Benefit in Kind – electric cars & vans
From 1st January 2018 to 31st December 2018, where an employer provides an employee or director with an electric car or van, no taxable benefit will arise for them.
This exemption is limited to cars or vans which derive their motive power solely from electricity (no exemption is available in respect of hybrid cars or vans).
DIRT
Last year’s Budget provided for a phased reduction in the DIRT rate from 41% in 2016 to 33% by 2020:
DIRT Rates
2016 2017 2018 2019 2020
41% 39% 37% 35% 33%
In 2018 the DIRT rate will therefore fall to 37%.
Exit tax
The Budget speech made no mention of a reduction in the exit tax rate from its current 41%.
Social Welfare
State Pension increases by €5 pw from end March 2018
There is a general €5 pw increase to all Social Welfare pensions, including the State Pensions (Contributory and Non-Contributory) from the end of March 2018.

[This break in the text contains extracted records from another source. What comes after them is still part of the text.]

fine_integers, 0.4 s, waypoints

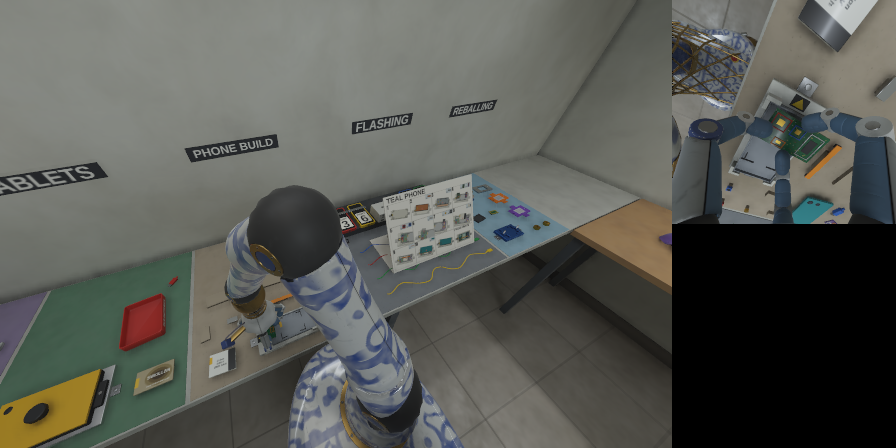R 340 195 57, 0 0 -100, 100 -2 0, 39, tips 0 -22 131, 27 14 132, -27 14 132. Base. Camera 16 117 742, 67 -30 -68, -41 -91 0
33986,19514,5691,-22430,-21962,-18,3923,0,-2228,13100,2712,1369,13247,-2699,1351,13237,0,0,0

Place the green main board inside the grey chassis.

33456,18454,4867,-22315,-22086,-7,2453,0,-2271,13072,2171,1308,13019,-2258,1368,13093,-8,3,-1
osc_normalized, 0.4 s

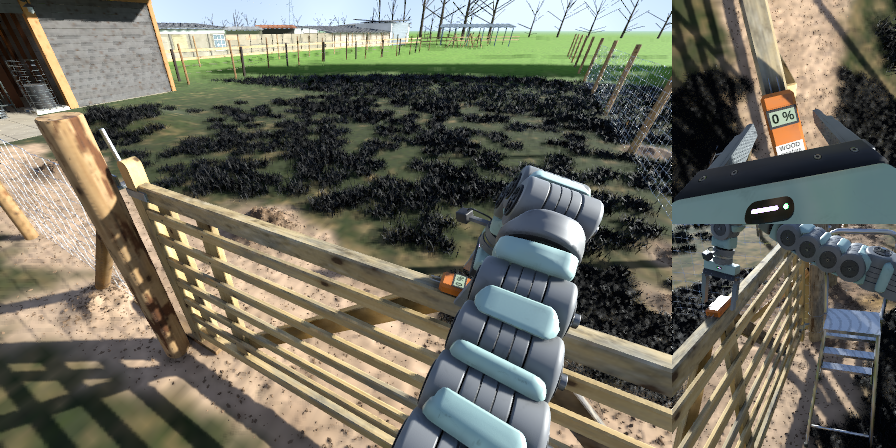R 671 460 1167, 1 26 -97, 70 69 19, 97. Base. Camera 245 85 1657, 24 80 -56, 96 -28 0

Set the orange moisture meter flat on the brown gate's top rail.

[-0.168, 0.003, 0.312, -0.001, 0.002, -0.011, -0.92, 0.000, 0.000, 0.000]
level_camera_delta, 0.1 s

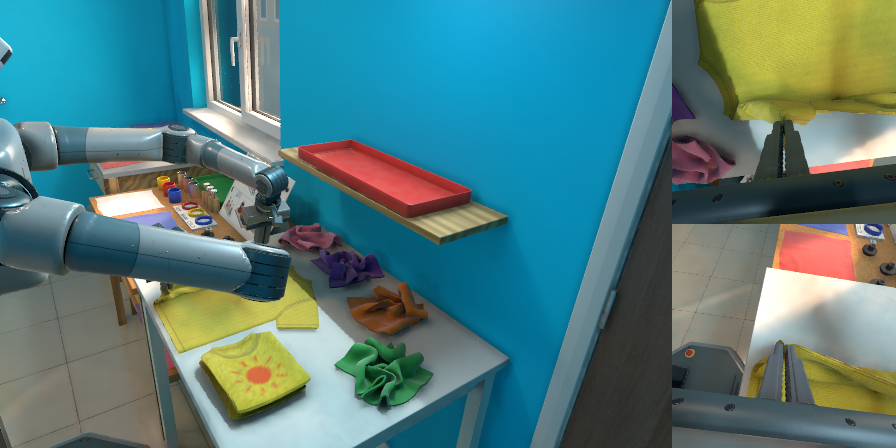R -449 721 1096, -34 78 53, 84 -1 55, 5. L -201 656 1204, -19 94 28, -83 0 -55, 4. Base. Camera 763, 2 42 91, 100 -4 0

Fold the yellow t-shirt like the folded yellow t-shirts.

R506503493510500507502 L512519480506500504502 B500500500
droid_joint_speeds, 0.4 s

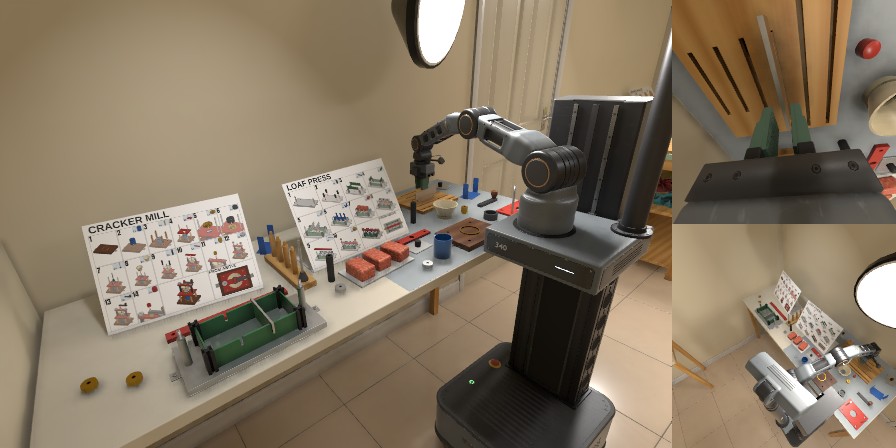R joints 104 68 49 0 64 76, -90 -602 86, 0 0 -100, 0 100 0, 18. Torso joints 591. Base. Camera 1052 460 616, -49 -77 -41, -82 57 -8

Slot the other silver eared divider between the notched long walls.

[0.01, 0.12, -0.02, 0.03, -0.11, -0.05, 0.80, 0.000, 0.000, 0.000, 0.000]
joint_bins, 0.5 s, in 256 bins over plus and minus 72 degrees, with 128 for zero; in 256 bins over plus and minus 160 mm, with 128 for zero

The new maximum State Pension (Contributory) from March 2018 will be €243.30 pw, or €12,695 pa.
Pensions
The Minister made no reference to changes in private pension tax reliefs or taxation of benefits despite significant discussions in recent weeks.
Income Tax Relief on Personal Contributions
Age attained during year |
% of Net Relevant Earnings (max
€115,000) |
Less than 30 | 15% |
30 – 39 | 20% |
40 – 49 | 25% |
50 – 54 | 30%* |
55 – 59 | 35% |
60 and over | 40% |
- The 30% limit above also applies to certain professional sportspeople (e.g. professional golfers) under 50 in relation to their income from their sports occupation.
Finance Bill 2017
The Finance Bill will be published on 19th October 2017.